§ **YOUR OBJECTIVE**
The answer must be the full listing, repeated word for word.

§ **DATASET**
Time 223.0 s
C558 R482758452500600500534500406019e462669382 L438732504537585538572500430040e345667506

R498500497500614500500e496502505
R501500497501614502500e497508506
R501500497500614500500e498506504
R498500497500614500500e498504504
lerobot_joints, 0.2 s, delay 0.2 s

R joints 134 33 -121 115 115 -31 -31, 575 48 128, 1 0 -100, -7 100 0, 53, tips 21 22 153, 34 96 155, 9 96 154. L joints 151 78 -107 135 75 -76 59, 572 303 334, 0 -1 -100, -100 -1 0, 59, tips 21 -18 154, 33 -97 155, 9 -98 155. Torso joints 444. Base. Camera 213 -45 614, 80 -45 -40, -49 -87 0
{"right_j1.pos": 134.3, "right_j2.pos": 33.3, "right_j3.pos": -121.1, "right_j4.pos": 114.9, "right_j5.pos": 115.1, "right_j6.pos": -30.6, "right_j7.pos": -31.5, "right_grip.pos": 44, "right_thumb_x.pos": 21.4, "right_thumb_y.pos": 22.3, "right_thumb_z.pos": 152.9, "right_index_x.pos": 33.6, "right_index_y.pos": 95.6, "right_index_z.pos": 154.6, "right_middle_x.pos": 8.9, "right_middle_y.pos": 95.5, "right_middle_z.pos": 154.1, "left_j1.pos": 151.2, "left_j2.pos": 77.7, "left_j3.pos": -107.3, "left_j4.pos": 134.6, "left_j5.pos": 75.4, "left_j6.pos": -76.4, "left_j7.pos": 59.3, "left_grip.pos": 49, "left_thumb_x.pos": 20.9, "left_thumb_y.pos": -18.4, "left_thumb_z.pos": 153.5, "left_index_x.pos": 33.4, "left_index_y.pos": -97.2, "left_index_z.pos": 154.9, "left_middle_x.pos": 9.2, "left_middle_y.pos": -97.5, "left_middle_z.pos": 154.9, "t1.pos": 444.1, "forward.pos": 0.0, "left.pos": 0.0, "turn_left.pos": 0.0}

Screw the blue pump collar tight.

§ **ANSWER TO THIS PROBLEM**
Time 223.0 s
C558 R482758452500600500534500406019e462669382 L438732504537585538572500430040e345667506

R498500497500614500500e496502505
R501500497501614502500e497508506
R501500497500614500500e498506504
R498500497500614500500e498504504
lerobot_joints, 0.2 s, delay 0.2 s

R joints 134 33 -121 115 115 -31 -31, 575 48 128, 1 0 -100, -7 100 0, 53, tips 21 22 153, 34 96 155, 9 96 154. L joints 151 78 -107 135 75 -76 59, 572 303 334, 0 -1 -100, -100 -1 0, 59, tips 21 -18 154, 33 -97 155, 9 -98 155. Torso joints 444. Base. Camera 213 -45 614, 80 -45 -40, -49 -87 0
{"right_j1.pos": 134.3, "right_j2.pos": 33.3, "right_j3.pos": -121.1, "right_j4.pos": 114.9, "right_j5.pos": 115.1, "right_j6.pos": -30.6, "right_j7.pos": -31.5, "right_grip.pos": 44, "right_thumb_x.pos": 21.4, "right_thumb_y.pos": 22.3, "right_thumb_z.pos": 152.9, "right_index_x.pos": 33.6, "right_index_y.pos": 95.6, "right_index_z.pos": 154.6, "right_middle_x.pos": 8.9, "right_middle_y.pos": 95.5, "right_middle_z.pos": 154.1, "left_j1.pos": 151.2, "left_j2.pos": 77.7, "left_j3.pos": -107.3, "left_j4.pos": 134.6, "left_j5.pos": 75.4, "left_j6.pos": -76.4, "left_j7.pos": 59.3, "left_grip.pos": 49, "left_thumb_x.pos": 20.9, "left_thumb_y.pos": -18.4, "left_thumb_z.pos": 153.5, "left_index_x.pos": 33.4, "left_index_y.pos": -97.2, "left_index_z.pos": 154.9, "left_middle_x.pos": 9.2, "left_middle_y.pos": -97.5, "left_middle_z.pos": 154.9, "t1.pos": 444.1, "forward.pos": 0.0, "left.pos": 0.0, "turn_left.pos": 0.0}

Screw the blue pump collar tight.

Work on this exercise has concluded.